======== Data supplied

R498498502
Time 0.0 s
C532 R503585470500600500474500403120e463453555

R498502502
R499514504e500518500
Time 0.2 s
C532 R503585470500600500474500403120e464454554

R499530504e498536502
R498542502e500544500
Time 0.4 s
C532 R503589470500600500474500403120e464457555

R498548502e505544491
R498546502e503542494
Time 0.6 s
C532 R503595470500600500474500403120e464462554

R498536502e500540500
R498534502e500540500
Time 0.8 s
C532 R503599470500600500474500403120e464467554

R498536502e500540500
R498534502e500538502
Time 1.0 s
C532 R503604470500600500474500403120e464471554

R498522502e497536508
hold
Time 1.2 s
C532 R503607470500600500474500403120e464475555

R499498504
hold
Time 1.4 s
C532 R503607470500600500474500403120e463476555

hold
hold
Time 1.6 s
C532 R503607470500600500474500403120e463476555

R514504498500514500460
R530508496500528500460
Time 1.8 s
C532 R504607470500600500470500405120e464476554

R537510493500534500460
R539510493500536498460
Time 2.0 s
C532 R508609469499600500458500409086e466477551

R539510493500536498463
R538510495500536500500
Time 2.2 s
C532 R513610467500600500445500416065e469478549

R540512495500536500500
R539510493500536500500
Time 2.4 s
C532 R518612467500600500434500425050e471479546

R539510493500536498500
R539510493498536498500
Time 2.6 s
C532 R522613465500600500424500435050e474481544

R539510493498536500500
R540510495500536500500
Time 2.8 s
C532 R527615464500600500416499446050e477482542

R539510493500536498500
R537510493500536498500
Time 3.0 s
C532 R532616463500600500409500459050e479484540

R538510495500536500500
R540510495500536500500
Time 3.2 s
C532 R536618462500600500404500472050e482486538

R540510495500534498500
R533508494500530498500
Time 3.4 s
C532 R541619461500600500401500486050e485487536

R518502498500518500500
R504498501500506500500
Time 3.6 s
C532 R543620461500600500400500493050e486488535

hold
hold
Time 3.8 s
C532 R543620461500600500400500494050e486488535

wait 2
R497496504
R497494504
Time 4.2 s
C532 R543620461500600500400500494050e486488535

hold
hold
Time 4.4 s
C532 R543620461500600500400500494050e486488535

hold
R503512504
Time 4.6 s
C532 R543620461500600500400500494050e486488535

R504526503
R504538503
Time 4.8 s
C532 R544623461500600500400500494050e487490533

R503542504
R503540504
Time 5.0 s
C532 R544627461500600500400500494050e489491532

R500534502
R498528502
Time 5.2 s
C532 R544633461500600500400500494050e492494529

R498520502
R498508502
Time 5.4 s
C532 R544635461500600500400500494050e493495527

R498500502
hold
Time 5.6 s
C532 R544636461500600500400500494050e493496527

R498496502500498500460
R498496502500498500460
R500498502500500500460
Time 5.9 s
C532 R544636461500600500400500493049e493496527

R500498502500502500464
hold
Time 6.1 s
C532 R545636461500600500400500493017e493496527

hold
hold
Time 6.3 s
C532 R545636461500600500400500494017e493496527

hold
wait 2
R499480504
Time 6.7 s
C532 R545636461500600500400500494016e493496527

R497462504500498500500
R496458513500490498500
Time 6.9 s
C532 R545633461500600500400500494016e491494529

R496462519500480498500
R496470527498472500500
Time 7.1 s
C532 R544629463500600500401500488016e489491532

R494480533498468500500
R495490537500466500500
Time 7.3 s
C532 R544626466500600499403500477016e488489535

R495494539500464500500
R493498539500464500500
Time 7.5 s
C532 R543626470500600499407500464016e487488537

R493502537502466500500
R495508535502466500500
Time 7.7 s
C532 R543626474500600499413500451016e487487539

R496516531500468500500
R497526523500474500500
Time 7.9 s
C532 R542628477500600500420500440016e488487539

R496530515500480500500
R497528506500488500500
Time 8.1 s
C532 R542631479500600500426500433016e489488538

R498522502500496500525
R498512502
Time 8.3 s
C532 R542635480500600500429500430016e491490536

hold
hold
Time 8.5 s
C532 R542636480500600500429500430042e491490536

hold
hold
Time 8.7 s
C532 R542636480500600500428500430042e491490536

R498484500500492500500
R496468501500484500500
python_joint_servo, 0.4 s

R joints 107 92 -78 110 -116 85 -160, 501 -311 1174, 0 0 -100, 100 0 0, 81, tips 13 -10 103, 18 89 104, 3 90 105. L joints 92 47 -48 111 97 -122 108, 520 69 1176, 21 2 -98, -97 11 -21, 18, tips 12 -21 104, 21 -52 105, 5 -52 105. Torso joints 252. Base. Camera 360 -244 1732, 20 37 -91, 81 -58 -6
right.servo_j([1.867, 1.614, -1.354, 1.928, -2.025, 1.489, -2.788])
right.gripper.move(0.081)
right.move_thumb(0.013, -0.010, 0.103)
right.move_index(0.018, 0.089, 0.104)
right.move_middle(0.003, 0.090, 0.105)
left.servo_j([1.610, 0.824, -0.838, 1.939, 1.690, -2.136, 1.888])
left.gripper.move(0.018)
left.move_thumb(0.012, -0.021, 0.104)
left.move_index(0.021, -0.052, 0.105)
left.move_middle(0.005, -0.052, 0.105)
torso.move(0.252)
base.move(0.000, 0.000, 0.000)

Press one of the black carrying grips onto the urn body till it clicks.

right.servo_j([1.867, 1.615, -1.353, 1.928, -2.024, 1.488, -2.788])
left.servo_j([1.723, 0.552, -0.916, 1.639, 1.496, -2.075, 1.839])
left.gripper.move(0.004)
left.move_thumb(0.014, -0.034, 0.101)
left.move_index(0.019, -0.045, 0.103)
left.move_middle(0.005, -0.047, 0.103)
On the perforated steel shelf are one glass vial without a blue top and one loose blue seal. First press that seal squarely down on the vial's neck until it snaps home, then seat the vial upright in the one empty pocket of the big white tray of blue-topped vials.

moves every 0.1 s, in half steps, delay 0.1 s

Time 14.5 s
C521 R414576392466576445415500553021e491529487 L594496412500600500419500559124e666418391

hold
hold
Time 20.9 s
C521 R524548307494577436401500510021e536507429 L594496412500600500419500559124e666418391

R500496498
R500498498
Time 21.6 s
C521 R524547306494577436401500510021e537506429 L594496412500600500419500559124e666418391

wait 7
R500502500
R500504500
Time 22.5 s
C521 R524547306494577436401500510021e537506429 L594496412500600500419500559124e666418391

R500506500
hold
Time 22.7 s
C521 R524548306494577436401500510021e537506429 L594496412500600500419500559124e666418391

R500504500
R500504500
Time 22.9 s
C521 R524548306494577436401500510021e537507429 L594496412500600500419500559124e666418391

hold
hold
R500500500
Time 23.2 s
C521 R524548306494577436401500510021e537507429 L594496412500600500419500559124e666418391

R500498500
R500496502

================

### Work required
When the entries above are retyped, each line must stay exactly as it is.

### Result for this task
R498498502
Time 0.0 s
C532 R503585470500600500474500403120e463453555

R498502502
R499514504e500518500
Time 0.2 s
C532 R503585470500600500474500403120e464454554

R499530504e498536502
R498542502e500544500
Time 0.4 s
C532 R503589470500600500474500403120e464457555

R498548502e505544491
R498546502e503542494
Time 0.6 s
C532 R503595470500600500474500403120e464462554

R498536502e500540500
R498534502e500540500
Time 0.8 s
C532 R503599470500600500474500403120e464467554

R498536502e500540500
R498534502e500538502
Time 1.0 s
C532 R503604470500600500474500403120e464471554

R498522502e497536508
hold
Time 1.2 s
C532 R503607470500600500474500403120e464475555

R499498504
hold
Time 1.4 s
C532 R503607470500600500474500403120e463476555

hold
hold
Time 1.6 s
C532 R503607470500600500474500403120e463476555

R514504498500514500460
R530508496500528500460
Time 1.8 s
C532 R504607470500600500470500405120e464476554

R537510493500534500460
R539510493500536498460
Time 2.0 s
C532 R508609469499600500458500409086e466477551

R539510493500536498463
R538510495500536500500
Time 2.2 s
C532 R513610467500600500445500416065e469478549

R540512495500536500500
R539510493500536500500
Time 2.4 s
C532 R518612467500600500434500425050e471479546

R539510493500536498500
R539510493498536498500
Time 2.6 s
C532 R522613465500600500424500435050e474481544

R539510493498536500500
R540510495500536500500
Time 2.8 s
C532 R527615464500600500416499446050e477482542

R539510493500536498500
R537510493500536498500
Time 3.0 s
C532 R532616463500600500409500459050e479484540

R538510495500536500500
R540510495500536500500
Time 3.2 s
C532 R536618462500600500404500472050e482486538

R540510495500534498500
R533508494500530498500
Time 3.4 s
C532 R541619461500600500401500486050e485487536

R518502498500518500500
R504498501500506500500
Time 3.6 s
C532 R543620461500600500400500493050e486488535

hold
hold
Time 3.8 s
C532 R543620461500600500400500494050e486488535

wait 2
R497496504
R497494504
Time 4.2 s
C532 R543620461500600500400500494050e486488535

hold
hold
Time 4.4 s
C532 R543620461500600500400500494050e486488535

hold
R503512504
Time 4.6 s
C532 R543620461500600500400500494050e486488535

R504526503
R504538503
Time 4.8 s
C532 R544623461500600500400500494050e487490533

R503542504
R503540504
Time 5.0 s
C532 R544627461500600500400500494050e489491532

R500534502
R498528502
Time 5.2 s
C532 R544633461500600500400500494050e492494529

R498520502
R498508502
Time 5.4 s
C532 R544635461500600500400500494050e493495527

R498500502
hold
Time 5.6 s
C532 R544636461500600500400500494050e493496527

R498496502500498500460
R498496502500498500460
R500498502500500500460
Time 5.9 s
C532 R544636461500600500400500493049e493496527

R500498502500502500464
hold
Time 6.1 s
C532 R545636461500600500400500493017e493496527

hold
hold
Time 6.3 s
C532 R545636461500600500400500494017e493496527

hold
wait 2
R499480504
Time 6.7 s
C532 R545636461500600500400500494016e493496527

R497462504500498500500
R496458513500490498500
Time 6.9 s
C532 R545633461500600500400500494016e491494529

R496462519500480498500
R496470527498472500500
Time 7.1 s
C532 R544629463500600500401500488016e489491532

R494480533498468500500
R495490537500466500500
Time 7.3 s
C532 R544626466500600499403500477016e488489535

R495494539500464500500
R493498539500464500500
Time 7.5 s
C532 R543626470500600499407500464016e487488537

R493502537502466500500
R495508535502466500500
Time 7.7 s
C532 R543626474500600499413500451016e487487539

R496516531500468500500
R497526523500474500500
Time 7.9 s
C532 R542628477500600500420500440016e488487539

R496530515500480500500
R497528506500488500500
Time 8.1 s
C532 R542631479500600500426500433016e489488538

R498522502500496500525
R498512502
Time 8.3 s
C532 R542635480500600500429500430016e491490536

hold
hold
Time 8.5 s
C532 R542636480500600500429500430042e491490536

hold
hold
Time 8.7 s
C532 R542636480500600500428500430042e491490536

R498484500500492500500
R496468501500484500500
python_joint_servo, 0.4 s

R joints 107 92 -78 110 -116 85 -160, 501 -311 1174, 0 0 -100, 100 0 0, 81, tips 13 -10 103, 18 89 104, 3 90 105. L joints 92 47 -48 111 97 -122 108, 520 69 1176, 21 2 -98, -97 11 -21, 18, tips 12 -21 104, 21 -52 105, 5 -52 105. Torso joints 252. Base. Camera 360 -244 1732, 20 37 -91, 81 -58 -6
right.servo_j([1.867, 1.614, -1.354, 1.928, -2.025, 1.489, -2.788])
right.gripper.move(0.081)
right.move_thumb(0.013, -0.010, 0.103)
right.move_index(0.018, 0.089, 0.104)
right.move_middle(0.003, 0.090, 0.105)
left.servo_j([1.610, 0.824, -0.838, 1.939, 1.690, -2.136, 1.888])
left.gripper.move(0.018)
left.move_thumb(0.012, -0.021, 0.104)
left.move_index(0.021, -0.052, 0.105)
left.move_middle(0.005, -0.052, 0.105)
torso.move(0.252)
base.move(0.000, 0.000, 0.000)

Press one of the black carrying grips onto the urn body till it clicks.

right.servo_j([1.867, 1.615, -1.353, 1.928, -2.024, 1.488, -2.788])
left.servo_j([1.723, 0.552, -0.916, 1.639, 1.496, -2.075, 1.839])
left.gripper.move(0.004)
left.move_thumb(0.014, -0.034, 0.101)
left.move_index(0.019, -0.045, 0.103)
left.move_middle(0.005, -0.047, 0.103)
On the perforated steel shelf are one glass vial without a blue top and one loose blue seal. First press that seal squarely down on the vial's neck until it snaps home, then seat the vial upright in the one empty pocket of the big white tray of blue-topped vials.

moves every 0.1 s, in half steps, delay 0.1 s

Time 14.5 s
C521 R414576392466576445415500553021e491529487 L594496412500600500419500559124e666418391

hold
hold
Time 20.9 s
C521 R524548307494577436401500510021e536507429 L594496412500600500419500559124e666418391

R500496498
R500498498
Time 21.6 s
C521 R524547306494577436401500510021e537506429 L594496412500600500419500559124e666418391

wait 7
R500502500
R500504500
Time 22.5 s
C521 R524547306494577436401500510021e537506429 L594496412500600500419500559124e666418391

R500506500
hold
Time 22.7 s
C521 R524548306494577436401500510021e537506429 L594496412500600500419500559124e666418391

R500504500
R500504500
Time 22.9 s
C521 R524548306494577436401500510021e537507429 L594496412500600500419500559124e666418391

hold
hold
R500500500
Time 23.2 s
C521 R524548306494577436401500510021e537507429 L594496412500600500419500559124e666418391

R500498500
R500496502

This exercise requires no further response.